Even when they leave their wintering grounds the geese can’t catch a break–instead, they’re pursued by hunters across the whole path of their migration. When Pavel ran a project to radio-tag red-breasted geese in Bulgaria, the first two birds tagged were both shot by hunters in Kazakhstan, neither completing even one round-trip back to Durankulak. Over the course of the entire project, a substantial portion of the tagged birds were gunned down–mostly in Kazakhstan.

All of this is simply a repetition of the same script I have heard over and over during my time in the Balkans: ignorance for conservation issues leads to effectively a free-for-all by hunters, while the government is either too corrupted, lacking in the resources, or simply lacking in the willpower to do anything about it. The now-infamous dismissal from Serbian president Aleksander Vučić when confronted about excessive hunting of European turtle-doves always springs to mind when I hear about these kinds of issues. “I don’t care about these African doves [turtle-doves],” Vučić quipped to parliament. Unfortunately, it seems no one cares much about red-breasted geese either.

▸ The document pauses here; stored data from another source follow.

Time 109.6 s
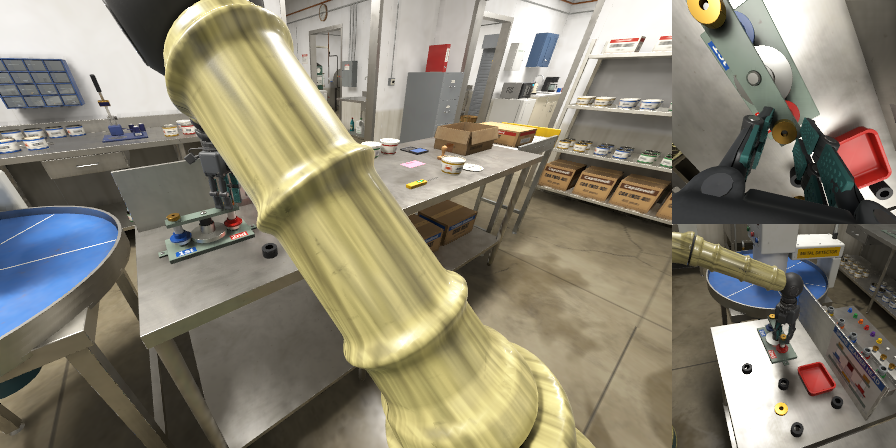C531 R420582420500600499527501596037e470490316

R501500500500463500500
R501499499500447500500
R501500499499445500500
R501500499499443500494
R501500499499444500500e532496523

With lunch finished we headed out to properly see these geese ourselves. That morning we had seen a very distant flock of geese but I was unsatisfied with such poor views for such a beautiful species. After a while of plowing through deeply rutted and muddy tracks, we eventually located the small flock of birds from earlier.

Only seven red-breasted geese were to be found around Durankulak that day. As a result of the mild winter in this part of the Balkans, the rest of the population is further north in Romania and Ukraine. This was fine by me as I was excited just to see one goose at all, but is a very small amount for a place which has recorded upwards of 50,000 before.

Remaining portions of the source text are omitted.